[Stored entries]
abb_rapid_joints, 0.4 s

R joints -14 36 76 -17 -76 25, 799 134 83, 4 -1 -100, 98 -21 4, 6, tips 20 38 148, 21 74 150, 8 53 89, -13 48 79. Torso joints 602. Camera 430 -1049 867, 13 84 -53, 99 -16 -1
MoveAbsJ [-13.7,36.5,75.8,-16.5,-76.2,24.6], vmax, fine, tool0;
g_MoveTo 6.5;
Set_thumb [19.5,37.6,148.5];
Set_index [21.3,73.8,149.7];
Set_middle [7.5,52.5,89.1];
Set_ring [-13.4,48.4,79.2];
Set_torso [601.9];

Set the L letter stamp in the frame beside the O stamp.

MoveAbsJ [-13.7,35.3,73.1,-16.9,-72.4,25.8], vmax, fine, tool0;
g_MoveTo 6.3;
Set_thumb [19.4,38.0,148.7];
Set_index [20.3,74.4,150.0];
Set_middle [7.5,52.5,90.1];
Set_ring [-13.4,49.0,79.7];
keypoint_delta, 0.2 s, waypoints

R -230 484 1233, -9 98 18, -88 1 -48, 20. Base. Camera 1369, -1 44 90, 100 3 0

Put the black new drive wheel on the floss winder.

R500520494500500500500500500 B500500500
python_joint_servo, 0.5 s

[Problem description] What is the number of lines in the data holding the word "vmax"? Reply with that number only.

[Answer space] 2